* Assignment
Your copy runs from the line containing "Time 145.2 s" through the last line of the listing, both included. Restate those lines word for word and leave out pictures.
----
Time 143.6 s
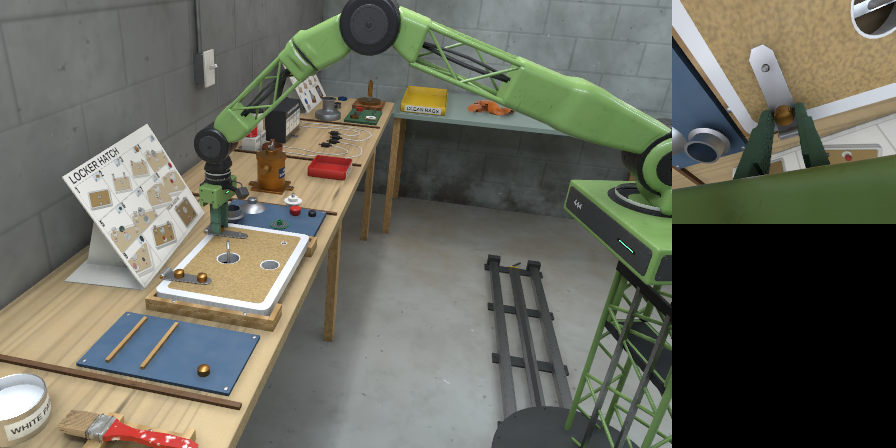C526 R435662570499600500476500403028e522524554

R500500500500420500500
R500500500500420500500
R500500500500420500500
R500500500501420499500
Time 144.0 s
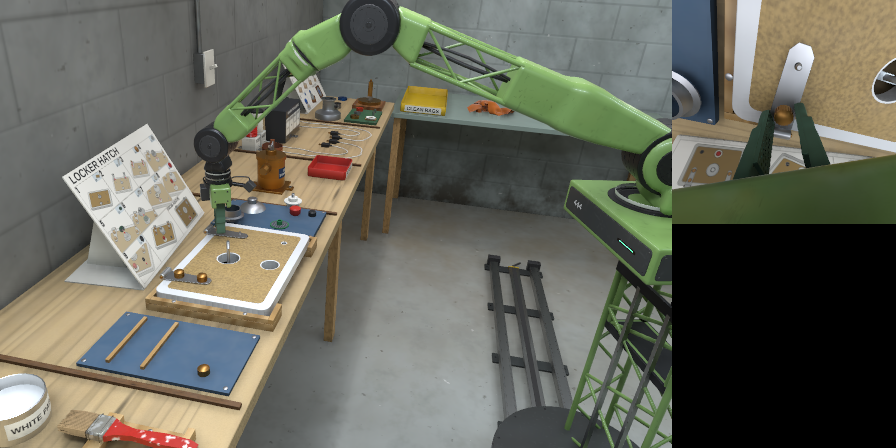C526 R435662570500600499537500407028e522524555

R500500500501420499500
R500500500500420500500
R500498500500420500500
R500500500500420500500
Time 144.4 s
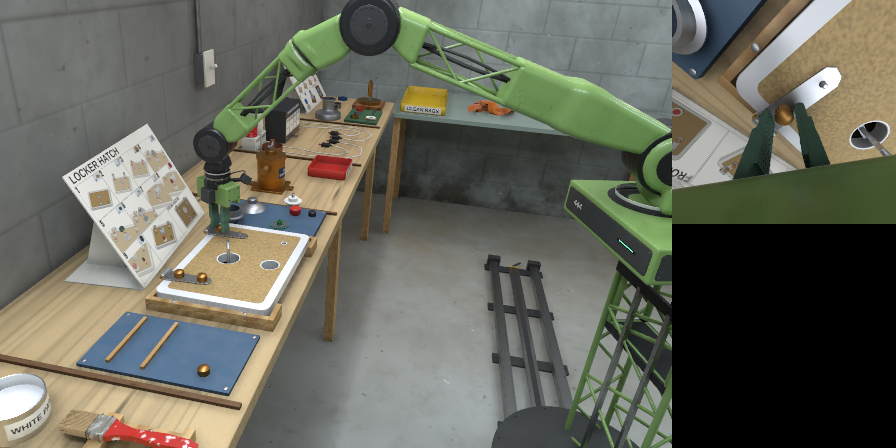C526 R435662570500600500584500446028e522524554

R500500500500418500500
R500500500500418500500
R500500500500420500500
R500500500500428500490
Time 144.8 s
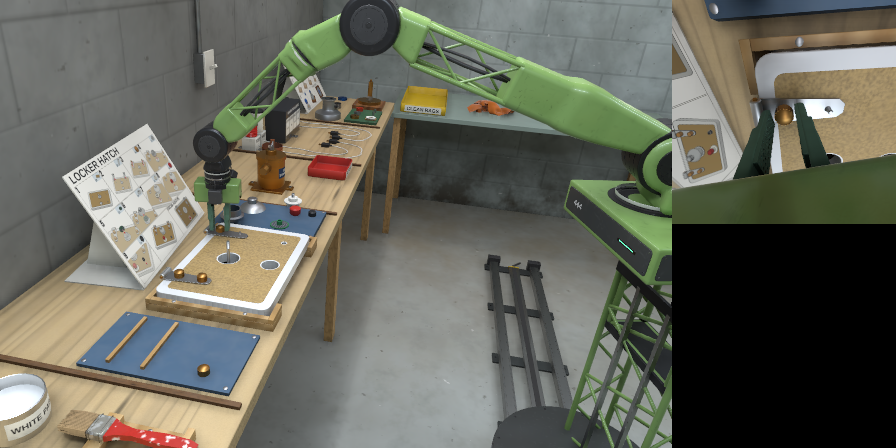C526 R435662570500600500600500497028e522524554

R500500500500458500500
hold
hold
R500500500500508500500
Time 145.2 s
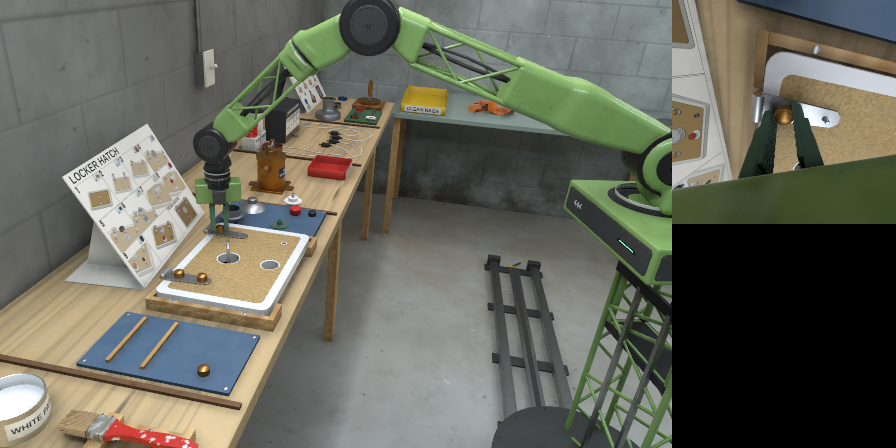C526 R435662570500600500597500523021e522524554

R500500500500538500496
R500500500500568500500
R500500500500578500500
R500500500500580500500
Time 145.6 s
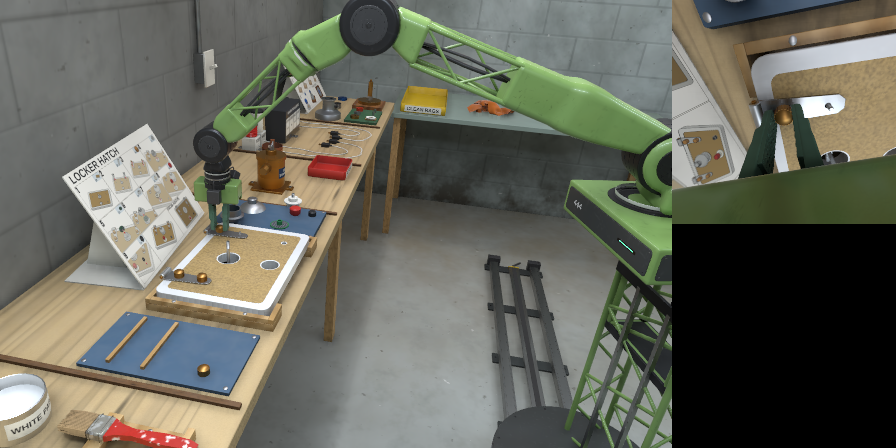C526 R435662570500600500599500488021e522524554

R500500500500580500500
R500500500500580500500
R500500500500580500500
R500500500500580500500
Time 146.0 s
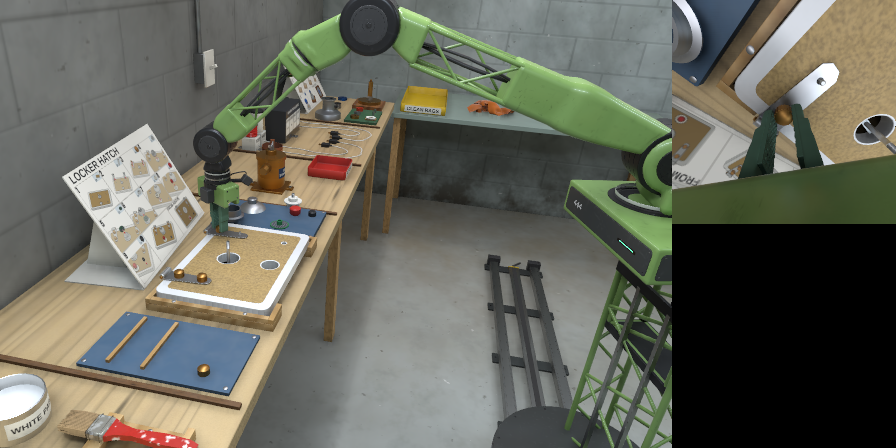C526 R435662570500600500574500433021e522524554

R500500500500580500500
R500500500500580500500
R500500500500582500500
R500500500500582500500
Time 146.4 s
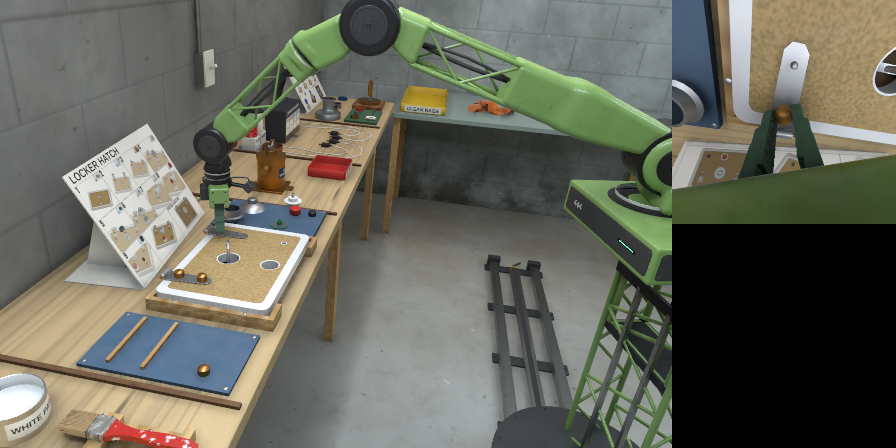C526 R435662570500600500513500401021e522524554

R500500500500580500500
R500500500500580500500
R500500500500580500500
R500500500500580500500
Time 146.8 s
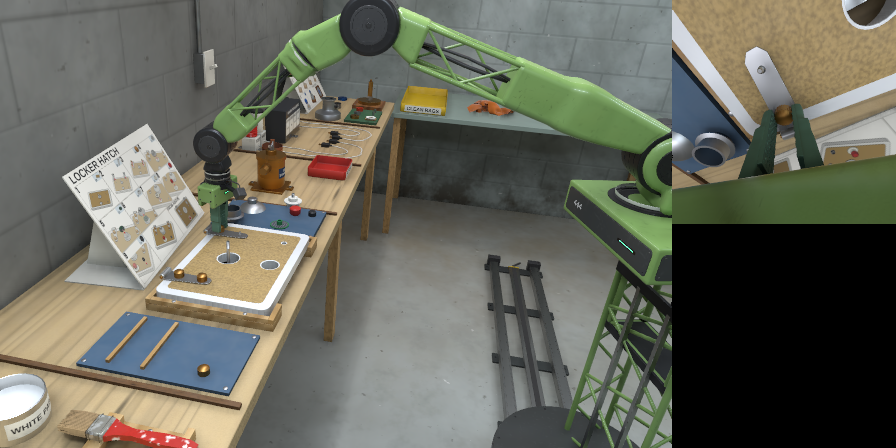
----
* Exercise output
Time 145.2 s
C526 R435662570500600500597500523021e522524554

R500500500500538500496
R500500500500568500500
R500500500500578500500
R500500500500580500500
Time 145.6 s
C526 R435662570500600500599500488021e522524554

R500500500500580500500
R500500500500580500500
R500500500500580500500
R500500500500580500500
Time 146.0 s
C526 R435662570500600500574500433021e522524554

R500500500500580500500
R500500500500580500500
R500500500500582500500
R500500500500582500500
Time 146.4 s
C526 R435662570500600500513500401021e522524554

R500500500500580500500
R500500500500580500500
R500500500500580500500
R500500500500580500500
Time 146.8 s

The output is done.